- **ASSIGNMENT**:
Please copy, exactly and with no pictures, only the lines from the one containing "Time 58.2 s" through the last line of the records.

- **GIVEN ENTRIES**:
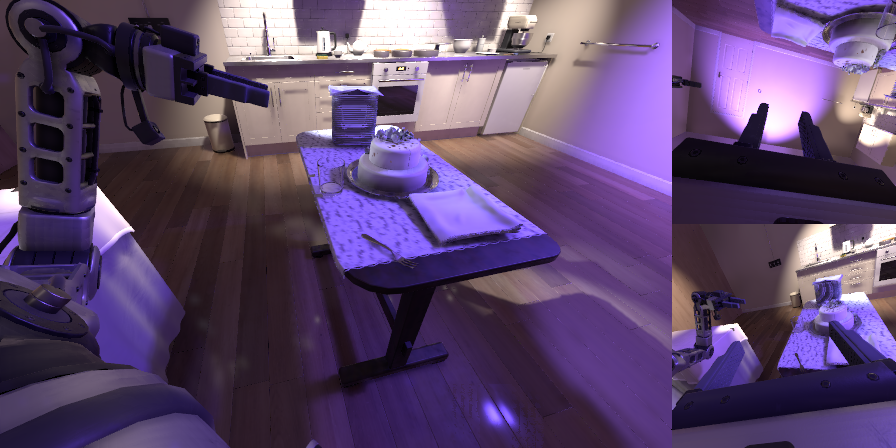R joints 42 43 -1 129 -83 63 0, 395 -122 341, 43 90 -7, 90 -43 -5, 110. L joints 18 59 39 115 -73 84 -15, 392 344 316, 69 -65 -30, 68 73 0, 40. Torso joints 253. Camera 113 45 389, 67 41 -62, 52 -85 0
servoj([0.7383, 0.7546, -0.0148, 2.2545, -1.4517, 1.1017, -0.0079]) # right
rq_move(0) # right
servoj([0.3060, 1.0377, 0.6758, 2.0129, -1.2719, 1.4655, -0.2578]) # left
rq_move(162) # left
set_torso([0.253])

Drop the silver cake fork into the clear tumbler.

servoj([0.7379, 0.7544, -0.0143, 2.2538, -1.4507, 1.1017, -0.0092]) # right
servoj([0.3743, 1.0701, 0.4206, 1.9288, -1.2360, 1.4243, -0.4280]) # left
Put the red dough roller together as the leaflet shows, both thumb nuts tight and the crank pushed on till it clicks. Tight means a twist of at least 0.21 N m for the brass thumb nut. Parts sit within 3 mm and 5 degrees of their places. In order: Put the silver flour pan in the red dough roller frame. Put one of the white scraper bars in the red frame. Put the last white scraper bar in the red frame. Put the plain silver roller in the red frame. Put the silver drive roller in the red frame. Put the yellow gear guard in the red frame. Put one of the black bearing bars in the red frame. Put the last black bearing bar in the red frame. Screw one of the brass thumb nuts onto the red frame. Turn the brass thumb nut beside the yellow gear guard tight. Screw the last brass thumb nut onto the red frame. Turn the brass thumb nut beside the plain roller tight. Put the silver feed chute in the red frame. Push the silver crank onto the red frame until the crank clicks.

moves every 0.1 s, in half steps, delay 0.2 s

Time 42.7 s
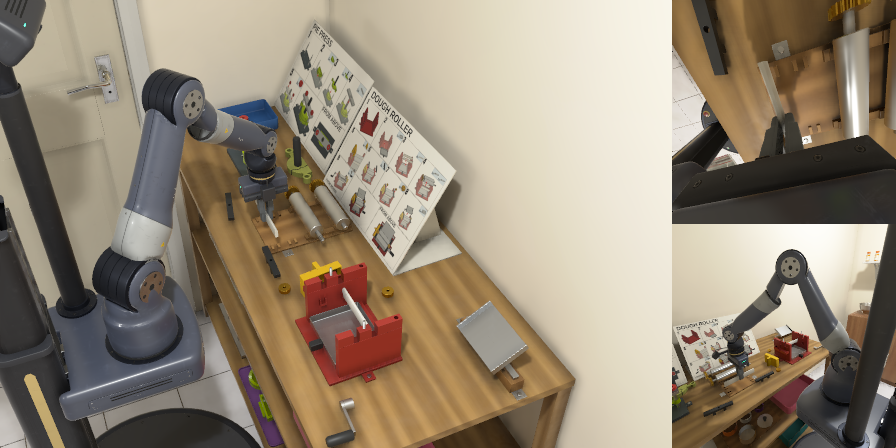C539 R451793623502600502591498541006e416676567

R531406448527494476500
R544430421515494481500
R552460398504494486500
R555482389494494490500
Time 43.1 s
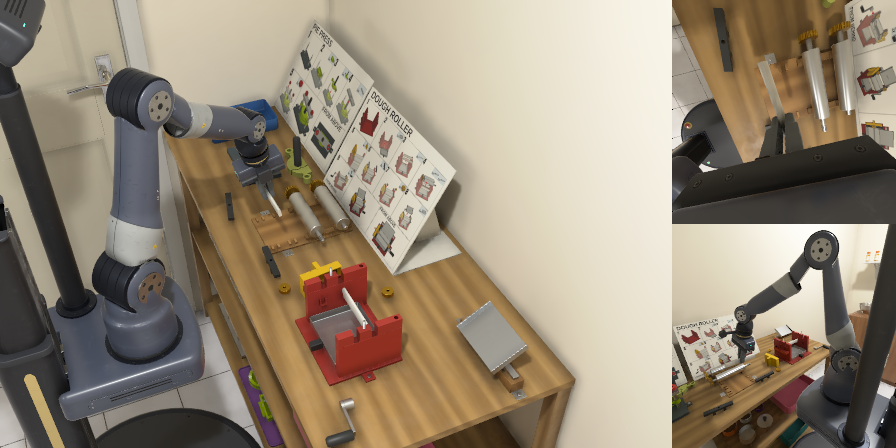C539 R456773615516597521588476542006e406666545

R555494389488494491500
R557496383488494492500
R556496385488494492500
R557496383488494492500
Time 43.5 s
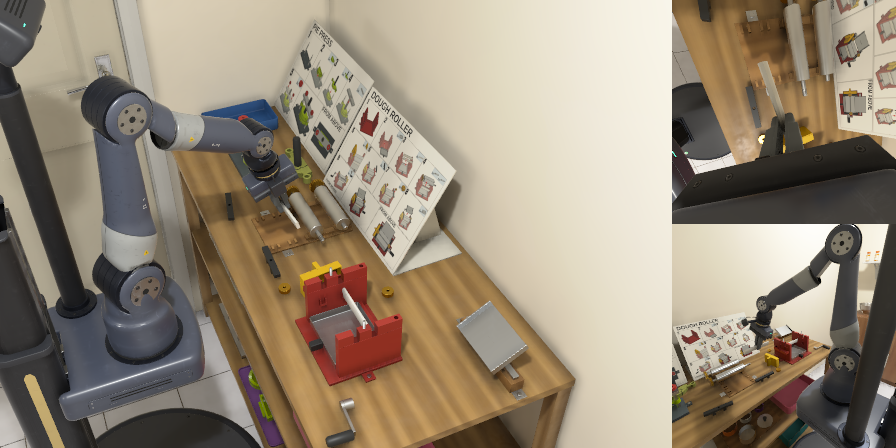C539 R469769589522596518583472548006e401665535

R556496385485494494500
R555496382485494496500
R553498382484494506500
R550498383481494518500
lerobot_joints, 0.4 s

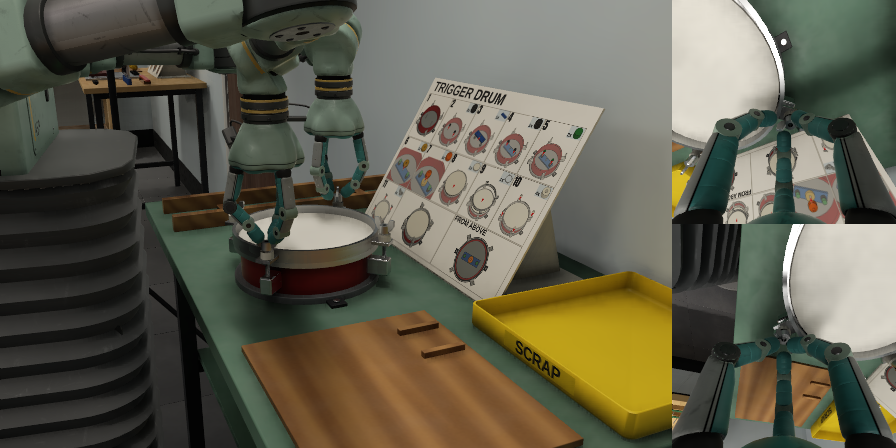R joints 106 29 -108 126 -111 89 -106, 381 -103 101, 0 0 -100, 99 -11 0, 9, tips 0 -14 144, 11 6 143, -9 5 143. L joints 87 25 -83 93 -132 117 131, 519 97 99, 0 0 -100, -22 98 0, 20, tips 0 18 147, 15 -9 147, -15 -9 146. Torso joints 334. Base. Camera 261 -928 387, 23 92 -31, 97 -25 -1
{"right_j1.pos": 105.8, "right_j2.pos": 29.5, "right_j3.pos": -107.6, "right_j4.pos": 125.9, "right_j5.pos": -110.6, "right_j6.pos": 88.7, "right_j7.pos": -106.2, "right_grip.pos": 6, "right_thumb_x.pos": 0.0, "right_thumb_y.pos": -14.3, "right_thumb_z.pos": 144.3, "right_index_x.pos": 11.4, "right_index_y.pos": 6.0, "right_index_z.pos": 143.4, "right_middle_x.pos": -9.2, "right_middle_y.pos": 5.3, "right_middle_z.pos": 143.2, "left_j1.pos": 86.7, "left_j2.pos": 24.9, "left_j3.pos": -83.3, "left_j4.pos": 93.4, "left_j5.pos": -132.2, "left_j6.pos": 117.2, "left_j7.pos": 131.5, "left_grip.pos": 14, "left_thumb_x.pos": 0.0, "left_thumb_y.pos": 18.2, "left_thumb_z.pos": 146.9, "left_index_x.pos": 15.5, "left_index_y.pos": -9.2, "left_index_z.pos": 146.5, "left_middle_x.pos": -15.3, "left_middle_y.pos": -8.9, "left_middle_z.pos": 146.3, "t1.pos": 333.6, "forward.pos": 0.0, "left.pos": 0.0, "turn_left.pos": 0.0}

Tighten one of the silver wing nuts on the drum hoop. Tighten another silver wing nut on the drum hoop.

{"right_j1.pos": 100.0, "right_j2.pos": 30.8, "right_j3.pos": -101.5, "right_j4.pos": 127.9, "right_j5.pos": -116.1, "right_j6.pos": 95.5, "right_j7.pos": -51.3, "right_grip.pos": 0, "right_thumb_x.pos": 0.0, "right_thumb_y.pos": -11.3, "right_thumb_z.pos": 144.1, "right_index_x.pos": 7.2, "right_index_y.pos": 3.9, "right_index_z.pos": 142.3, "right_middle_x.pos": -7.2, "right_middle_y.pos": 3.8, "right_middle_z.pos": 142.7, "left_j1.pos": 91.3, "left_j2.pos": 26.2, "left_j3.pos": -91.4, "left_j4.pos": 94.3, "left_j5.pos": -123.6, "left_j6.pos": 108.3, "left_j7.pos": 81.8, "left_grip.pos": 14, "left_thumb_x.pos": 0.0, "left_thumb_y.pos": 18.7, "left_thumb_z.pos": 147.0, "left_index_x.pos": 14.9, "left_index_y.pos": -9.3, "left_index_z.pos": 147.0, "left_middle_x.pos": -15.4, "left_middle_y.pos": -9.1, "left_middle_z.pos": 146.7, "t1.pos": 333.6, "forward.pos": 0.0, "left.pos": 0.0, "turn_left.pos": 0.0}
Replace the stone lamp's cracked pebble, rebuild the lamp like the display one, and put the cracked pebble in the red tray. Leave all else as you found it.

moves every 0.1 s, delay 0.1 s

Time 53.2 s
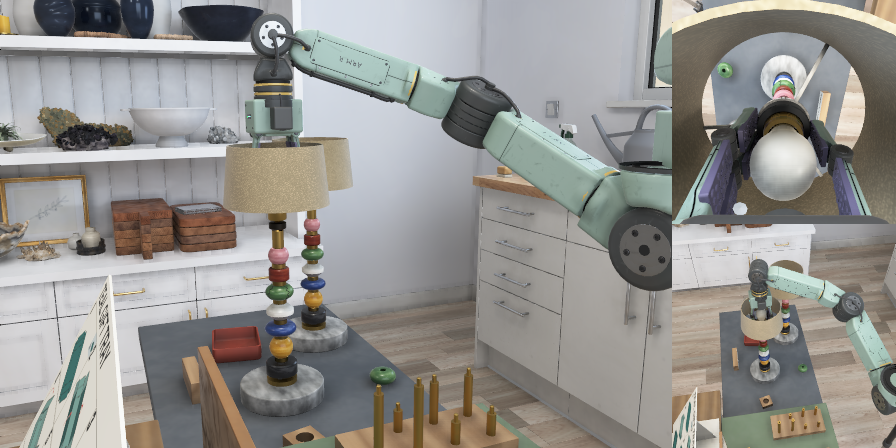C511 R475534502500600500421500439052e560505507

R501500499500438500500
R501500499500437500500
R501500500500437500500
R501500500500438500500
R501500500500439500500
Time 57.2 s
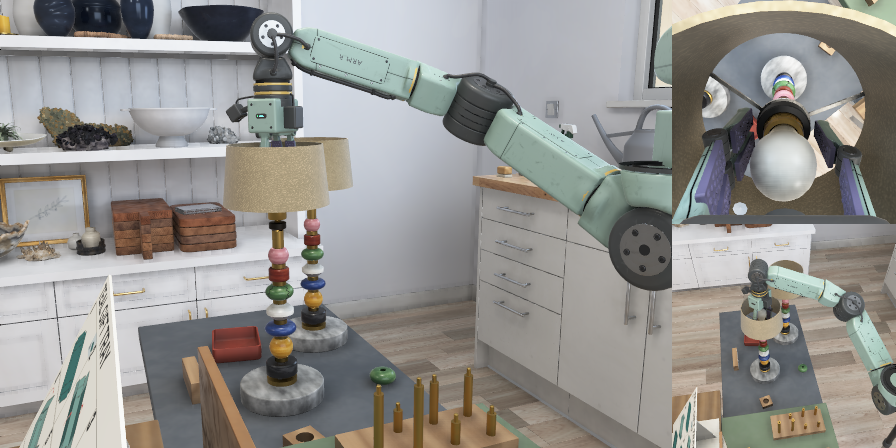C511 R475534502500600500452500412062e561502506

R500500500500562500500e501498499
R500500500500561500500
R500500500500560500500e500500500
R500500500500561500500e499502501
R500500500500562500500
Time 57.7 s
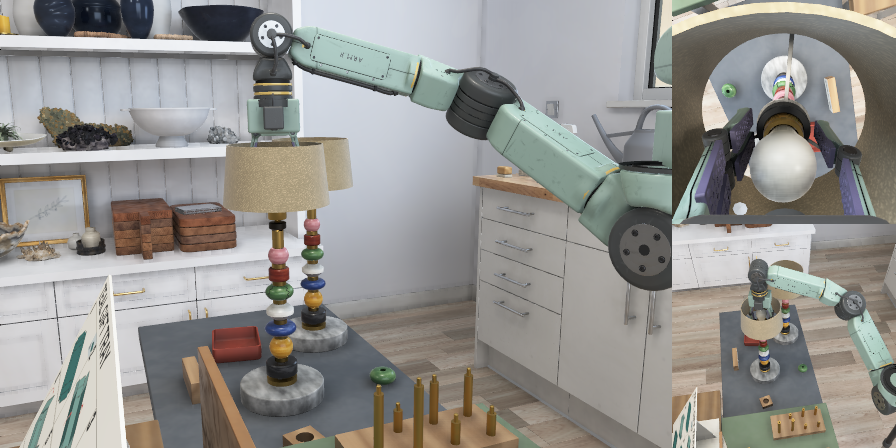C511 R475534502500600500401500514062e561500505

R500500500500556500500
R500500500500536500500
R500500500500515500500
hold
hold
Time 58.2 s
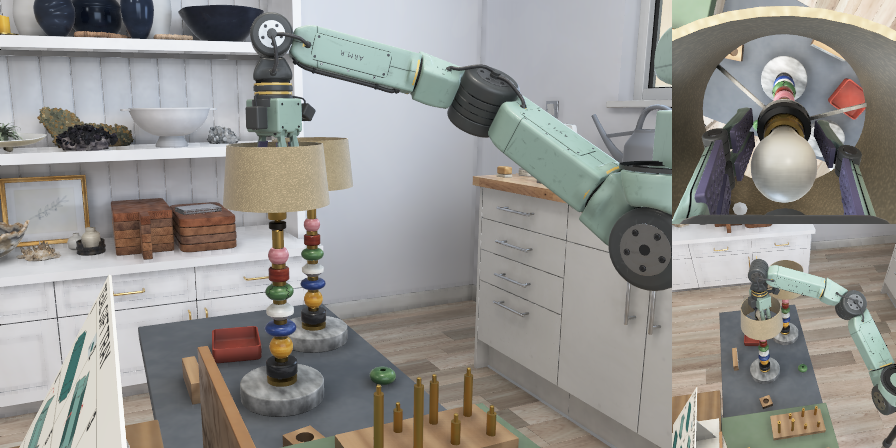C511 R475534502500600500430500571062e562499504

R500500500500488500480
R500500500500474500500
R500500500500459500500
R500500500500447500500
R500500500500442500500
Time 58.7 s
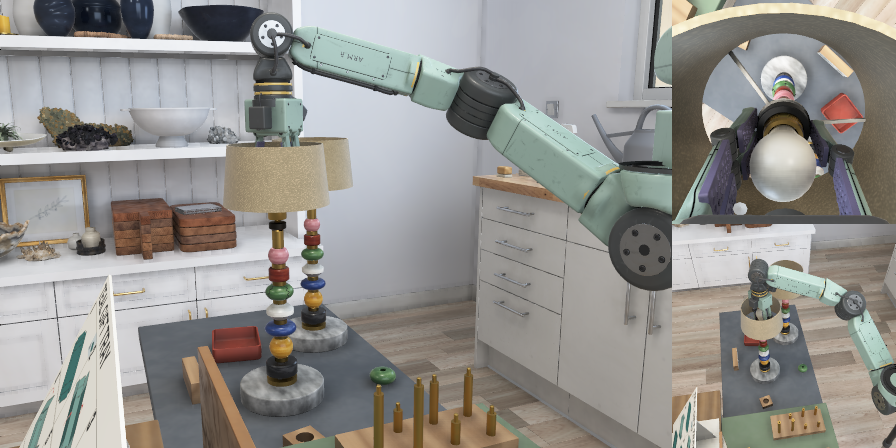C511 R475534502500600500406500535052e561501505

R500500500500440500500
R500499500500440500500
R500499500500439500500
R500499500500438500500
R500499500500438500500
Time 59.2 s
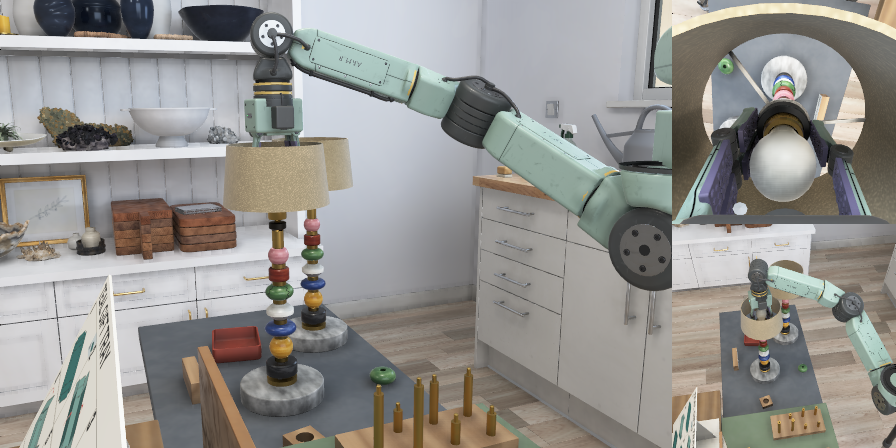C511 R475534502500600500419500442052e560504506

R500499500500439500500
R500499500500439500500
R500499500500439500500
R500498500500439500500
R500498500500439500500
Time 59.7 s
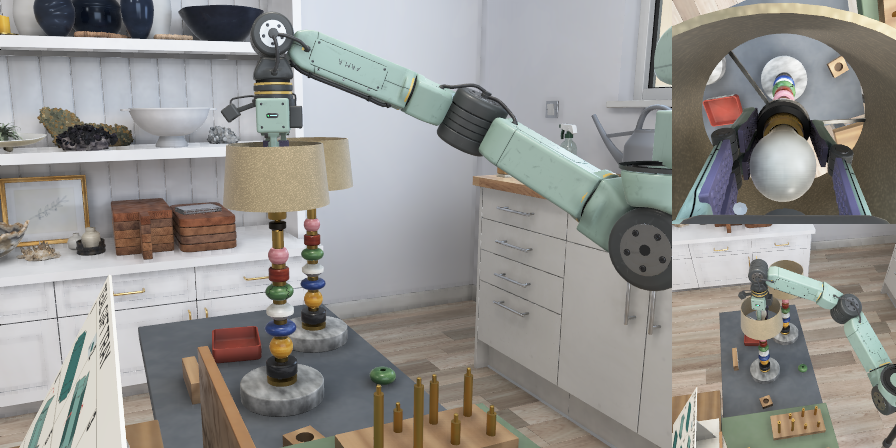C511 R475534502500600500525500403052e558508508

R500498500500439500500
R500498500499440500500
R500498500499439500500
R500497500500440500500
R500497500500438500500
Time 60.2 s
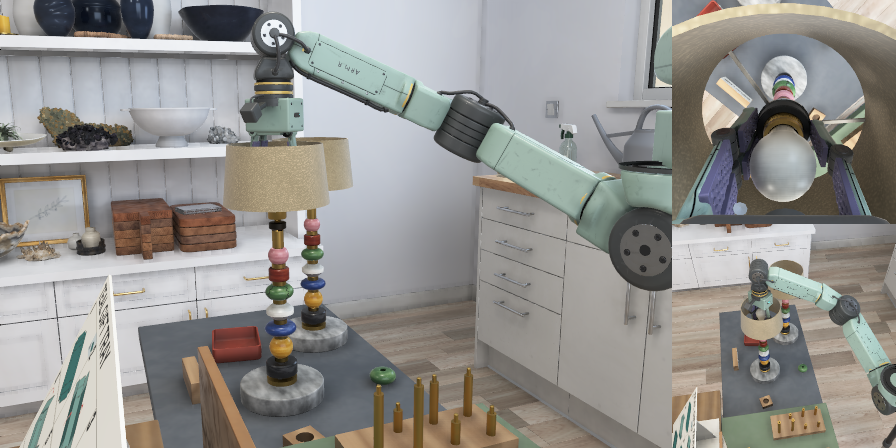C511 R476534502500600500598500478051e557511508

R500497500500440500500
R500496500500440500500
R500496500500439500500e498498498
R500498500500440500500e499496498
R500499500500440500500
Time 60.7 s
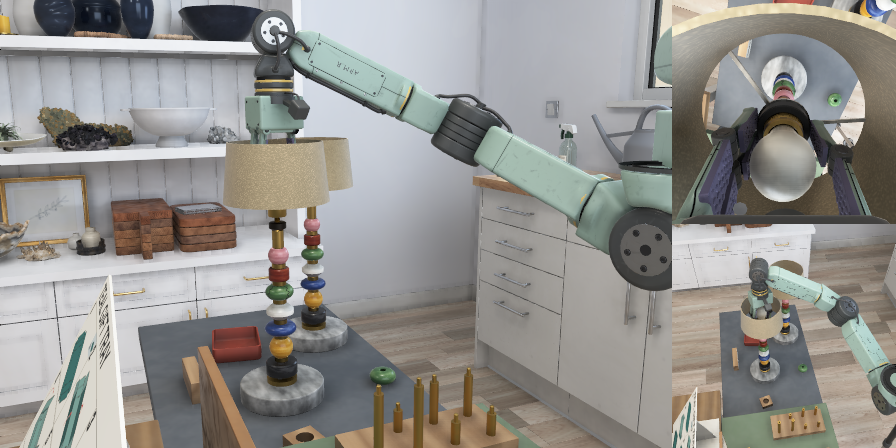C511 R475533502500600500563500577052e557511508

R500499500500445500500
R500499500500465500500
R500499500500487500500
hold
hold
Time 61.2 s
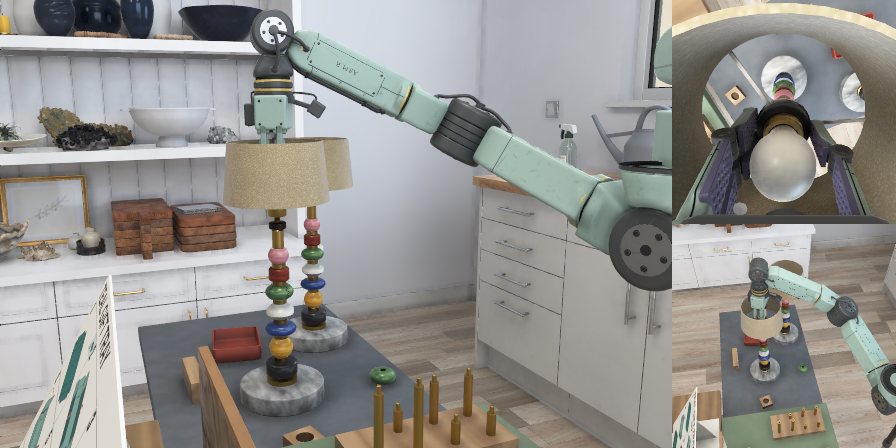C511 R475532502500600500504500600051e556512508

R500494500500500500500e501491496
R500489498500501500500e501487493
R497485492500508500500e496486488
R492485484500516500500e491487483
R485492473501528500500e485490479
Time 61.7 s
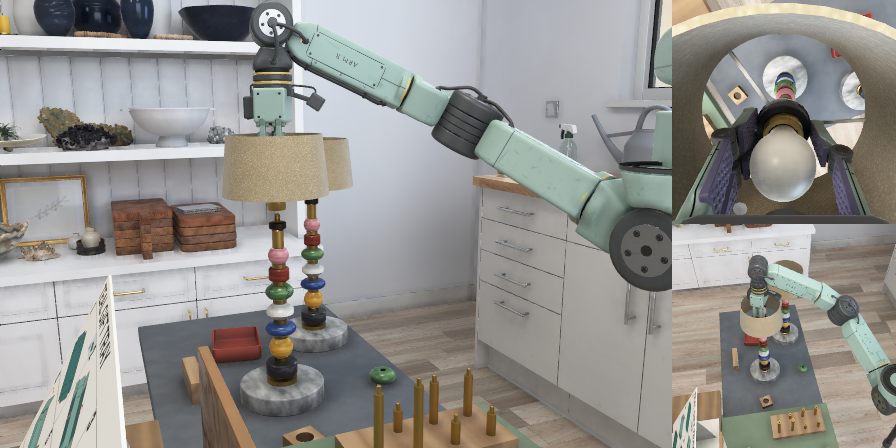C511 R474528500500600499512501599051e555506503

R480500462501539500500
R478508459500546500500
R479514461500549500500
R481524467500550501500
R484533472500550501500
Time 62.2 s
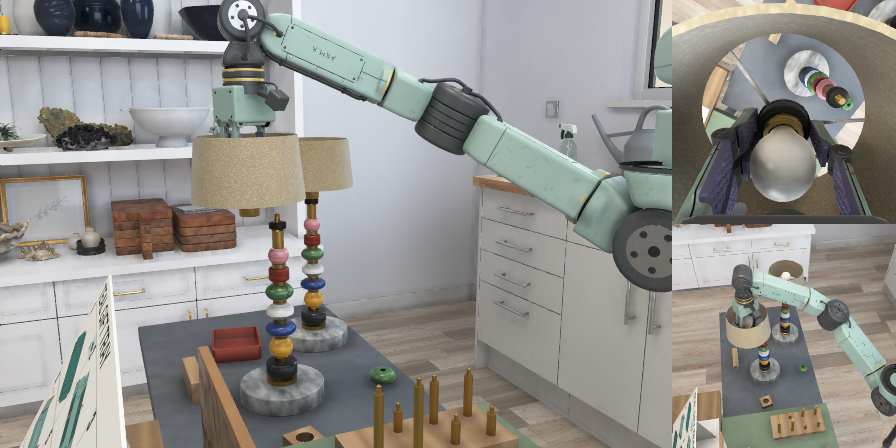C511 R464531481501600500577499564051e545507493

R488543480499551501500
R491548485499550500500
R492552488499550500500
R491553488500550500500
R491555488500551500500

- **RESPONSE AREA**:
Time 58.2 s
C511 R475534502500600500430500571062e562499504

R500500500500488500480
R500500500500474500500
R500500500500459500500
R500500500500447500500
R500500500500442500500
Time 58.7 s
C511 R475534502500600500406500535052e561501505

R500500500500440500500
R500499500500440500500
R500499500500439500500
R500499500500438500500
R500499500500438500500
Time 59.2 s
C511 R475534502500600500419500442052e560504506

R500499500500439500500
R500499500500439500500
R500499500500439500500
R500498500500439500500
R500498500500439500500
Time 59.7 s
C511 R475534502500600500525500403052e558508508

R500498500500439500500
R500498500499440500500
R500498500499439500500
R500497500500440500500
R500497500500438500500
Time 60.2 s
C511 R476534502500600500598500478051e557511508

R500497500500440500500
R500496500500440500500
R500496500500439500500e498498498
R500498500500440500500e499496498
R500499500500440500500
Time 60.7 s
C511 R475533502500600500563500577052e557511508

R500499500500445500500
R500499500500465500500
R500499500500487500500
hold
hold
Time 61.2 s
C511 R475532502500600500504500600051e556512508

R500494500500500500500e501491496
R500489498500501500500e501487493
R497485492500508500500e496486488
R492485484500516500500e491487483
R485492473501528500500e485490479
Time 61.7 s
C511 R474528500500600499512501599051e555506503

R480500462501539500500
R478508459500546500500
R479514461500549500500
R481524467500550501500
R484533472500550501500
Time 62.2 s
C511 R464531481501600500577499564051e545507493

R488543480499551501500
R491548485499550500500
R492552488499550500500
R491553488500550500500
R491555488500551500500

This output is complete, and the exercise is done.